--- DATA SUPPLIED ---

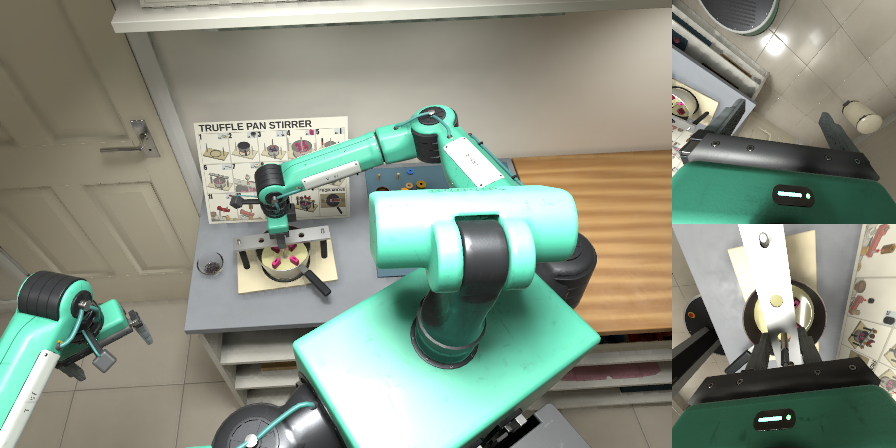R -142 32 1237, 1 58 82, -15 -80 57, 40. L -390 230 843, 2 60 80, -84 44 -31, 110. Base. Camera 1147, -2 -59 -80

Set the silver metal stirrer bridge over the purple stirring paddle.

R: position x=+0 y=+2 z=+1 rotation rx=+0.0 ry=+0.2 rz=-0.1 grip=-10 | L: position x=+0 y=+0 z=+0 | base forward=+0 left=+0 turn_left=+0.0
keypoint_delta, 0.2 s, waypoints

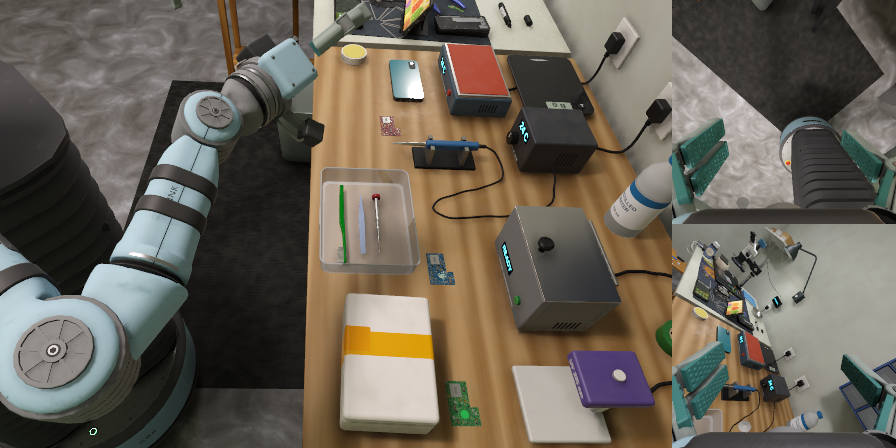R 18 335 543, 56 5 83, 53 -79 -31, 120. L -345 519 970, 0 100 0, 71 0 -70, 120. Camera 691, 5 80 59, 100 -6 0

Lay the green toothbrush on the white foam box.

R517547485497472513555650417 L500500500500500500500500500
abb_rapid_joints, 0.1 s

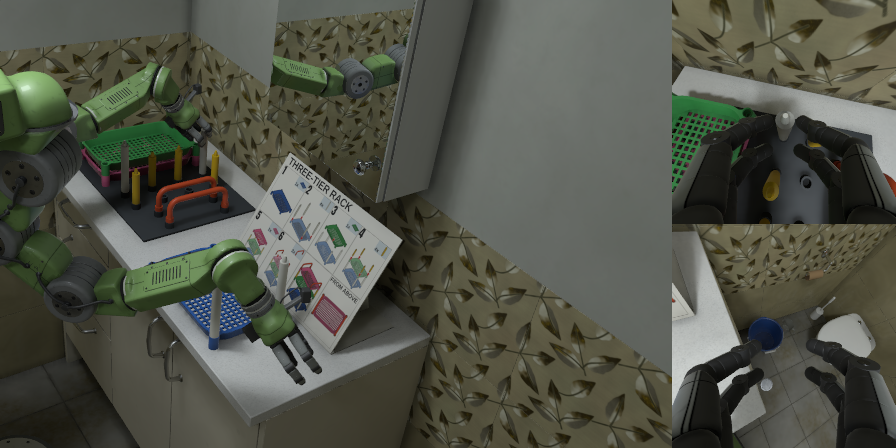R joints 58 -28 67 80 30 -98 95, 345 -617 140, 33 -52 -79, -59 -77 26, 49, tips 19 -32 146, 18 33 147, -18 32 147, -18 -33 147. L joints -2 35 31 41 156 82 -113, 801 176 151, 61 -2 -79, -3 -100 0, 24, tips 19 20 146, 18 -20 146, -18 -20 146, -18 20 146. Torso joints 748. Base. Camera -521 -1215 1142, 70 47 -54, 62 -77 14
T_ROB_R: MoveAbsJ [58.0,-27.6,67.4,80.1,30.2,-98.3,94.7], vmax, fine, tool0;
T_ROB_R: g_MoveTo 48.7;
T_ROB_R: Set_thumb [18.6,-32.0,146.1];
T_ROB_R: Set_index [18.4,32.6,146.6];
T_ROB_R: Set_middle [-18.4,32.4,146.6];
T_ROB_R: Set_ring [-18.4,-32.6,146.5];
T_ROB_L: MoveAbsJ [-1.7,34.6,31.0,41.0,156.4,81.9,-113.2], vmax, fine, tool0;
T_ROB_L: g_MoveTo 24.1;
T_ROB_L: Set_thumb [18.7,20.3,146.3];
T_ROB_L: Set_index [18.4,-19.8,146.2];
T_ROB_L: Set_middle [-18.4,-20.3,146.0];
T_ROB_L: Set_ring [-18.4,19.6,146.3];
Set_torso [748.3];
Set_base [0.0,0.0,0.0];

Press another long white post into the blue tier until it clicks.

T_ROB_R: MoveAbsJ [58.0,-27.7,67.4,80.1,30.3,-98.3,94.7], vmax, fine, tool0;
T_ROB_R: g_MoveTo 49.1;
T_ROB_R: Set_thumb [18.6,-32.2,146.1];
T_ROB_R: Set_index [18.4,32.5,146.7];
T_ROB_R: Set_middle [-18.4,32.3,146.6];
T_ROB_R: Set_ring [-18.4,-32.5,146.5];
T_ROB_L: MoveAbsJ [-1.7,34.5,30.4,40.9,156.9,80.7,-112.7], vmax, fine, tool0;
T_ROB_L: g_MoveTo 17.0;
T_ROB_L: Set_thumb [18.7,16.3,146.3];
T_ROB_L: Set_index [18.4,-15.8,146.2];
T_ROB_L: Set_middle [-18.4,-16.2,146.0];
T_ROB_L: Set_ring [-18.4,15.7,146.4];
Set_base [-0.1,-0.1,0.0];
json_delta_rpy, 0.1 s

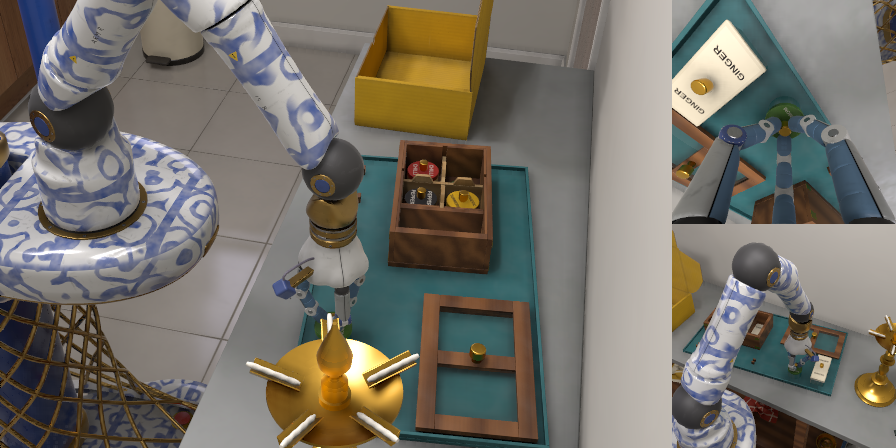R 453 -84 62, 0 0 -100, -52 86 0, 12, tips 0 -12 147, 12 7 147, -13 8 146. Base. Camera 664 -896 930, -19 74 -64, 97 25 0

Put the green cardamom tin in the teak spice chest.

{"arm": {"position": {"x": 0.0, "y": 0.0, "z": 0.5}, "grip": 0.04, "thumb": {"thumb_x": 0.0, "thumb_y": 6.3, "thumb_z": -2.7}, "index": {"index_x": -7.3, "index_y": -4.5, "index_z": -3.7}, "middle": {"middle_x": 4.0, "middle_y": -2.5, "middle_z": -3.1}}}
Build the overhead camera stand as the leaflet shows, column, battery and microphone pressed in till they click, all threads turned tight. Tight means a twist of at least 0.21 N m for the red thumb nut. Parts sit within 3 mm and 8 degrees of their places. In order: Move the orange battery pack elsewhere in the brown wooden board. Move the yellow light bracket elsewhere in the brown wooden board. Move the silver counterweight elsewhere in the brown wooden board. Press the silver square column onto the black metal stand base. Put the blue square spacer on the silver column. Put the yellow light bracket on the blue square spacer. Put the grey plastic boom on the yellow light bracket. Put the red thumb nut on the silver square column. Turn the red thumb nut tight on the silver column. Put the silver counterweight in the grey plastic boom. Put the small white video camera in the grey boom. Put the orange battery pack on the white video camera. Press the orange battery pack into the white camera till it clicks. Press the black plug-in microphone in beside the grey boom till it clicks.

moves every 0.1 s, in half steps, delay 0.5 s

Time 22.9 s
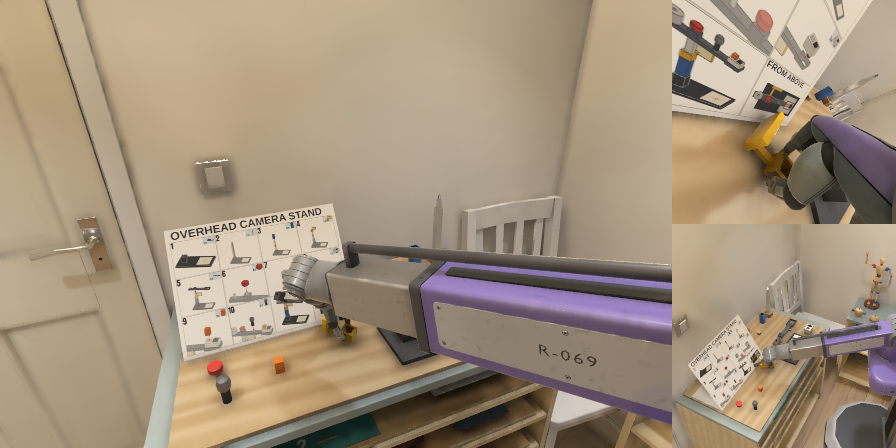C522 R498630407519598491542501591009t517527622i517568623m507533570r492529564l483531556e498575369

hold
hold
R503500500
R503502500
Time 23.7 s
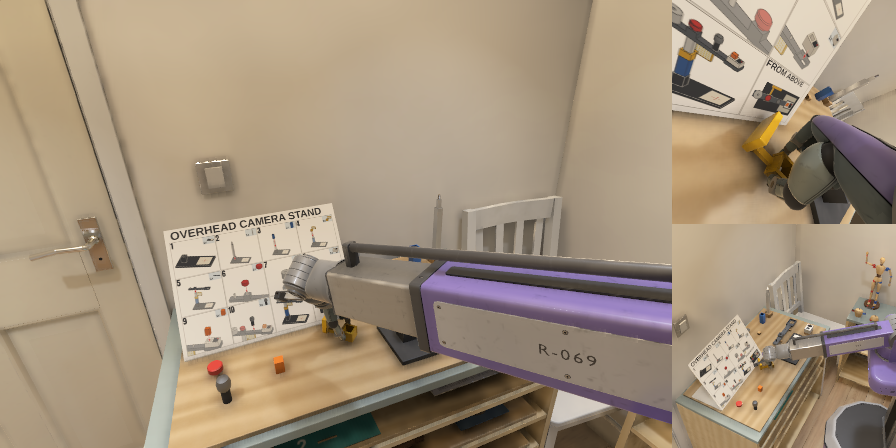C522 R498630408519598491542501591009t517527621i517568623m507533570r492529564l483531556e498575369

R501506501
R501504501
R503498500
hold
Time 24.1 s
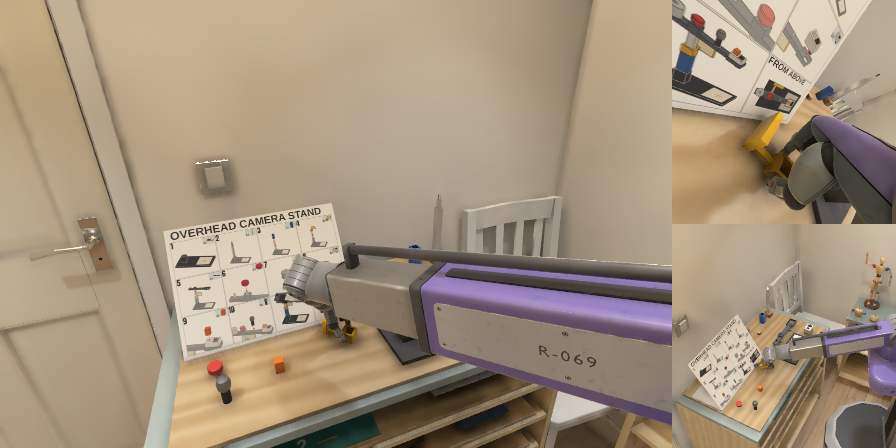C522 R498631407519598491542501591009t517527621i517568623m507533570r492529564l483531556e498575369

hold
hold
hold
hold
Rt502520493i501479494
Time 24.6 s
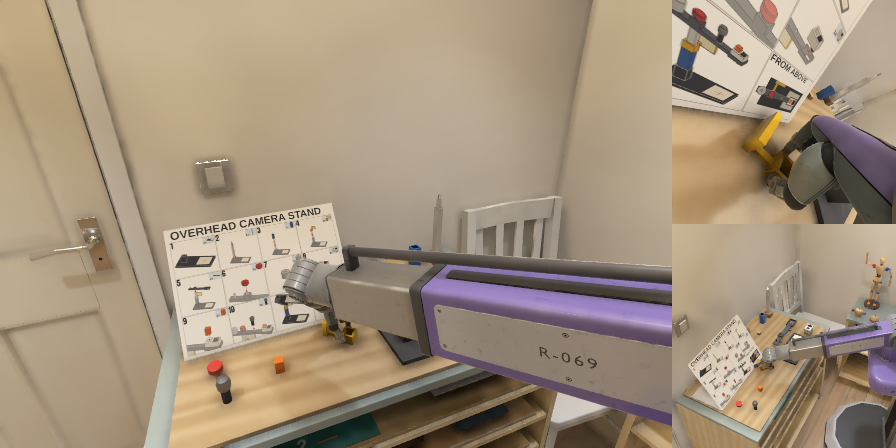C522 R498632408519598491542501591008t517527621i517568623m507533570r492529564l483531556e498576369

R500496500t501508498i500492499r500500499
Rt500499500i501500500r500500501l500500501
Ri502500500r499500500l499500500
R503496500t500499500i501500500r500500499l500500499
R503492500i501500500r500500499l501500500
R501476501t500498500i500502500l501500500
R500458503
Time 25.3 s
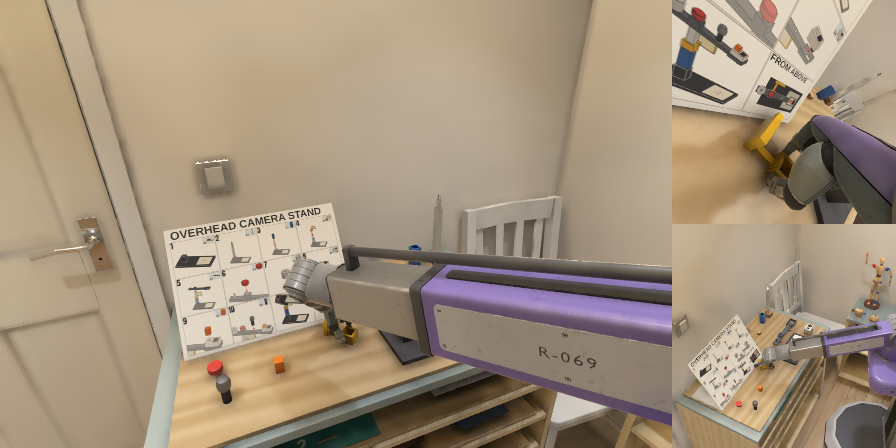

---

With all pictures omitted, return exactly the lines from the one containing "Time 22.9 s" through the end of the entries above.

Time 22.9 s
C522 R498630407519598491542501591009t517527622i517568623m507533570r492529564l483531556e498575369

hold
hold
R503500500
R503502500
Time 23.7 s
C522 R498630408519598491542501591009t517527621i517568623m507533570r492529564l483531556e498575369

R501506501
R501504501
R503498500
hold
Time 24.1 s
C522 R498631407519598491542501591009t517527621i517568623m507533570r492529564l483531556e498575369

hold
hold
hold
hold
Rt502520493i501479494
Time 24.6 s
C522 R498632408519598491542501591008t517527621i517568623m507533570r492529564l483531556e498576369

R500496500t501508498i500492499r500500499
Rt500499500i501500500r500500501l500500501
Ri502500500r499500500l499500500
R503496500t500499500i501500500r500500499l500500499
R503492500i501500500r500500499l501500500
R501476501t500498500i500502500l501500500
R500458503
Time 25.3 s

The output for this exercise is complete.